I am not surprised why this play is unknown in Lithuania and untranslated in Russia. It is very rarely staged even in August Strindberg's homeland.
"The Great Highway" unscrupulously strips man as such, a person from any land, any nationality, gender, color, or anything else. A person vulnerable in the face of eternity.
August Strindberg comes to the troupe of the Lithuanian National Drama Theatre at the right time and at the right time to the Lithuanian people, who are preparing to build a welfare state."

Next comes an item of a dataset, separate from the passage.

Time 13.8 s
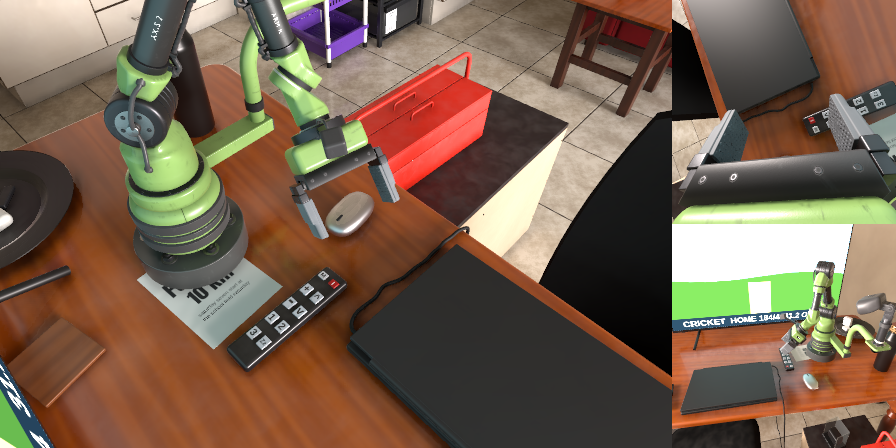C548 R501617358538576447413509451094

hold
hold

Swedish writer and playwright August Strindberg (1849–1912) is one of the most important theater figures in the world. He is called the pioneer of modern theater. He is a playwright who was ahead of his era, expressing in his work all the literary movements and schools of his time. He is considered a naturalist, a neo-romantic, and a pioneer of expressionism and surrealism in literature.
Strindberg not only wrote dramas, he also loved to experiment as a photographer and painter; his works are attributed to abstract expressionism. Although Strindberg is now well-known not only in Sweden but all over the world, his work did not immediately receive sufficient attention; he was even ignored by Swedish society and accused of using sexual motives in his works to attract readers.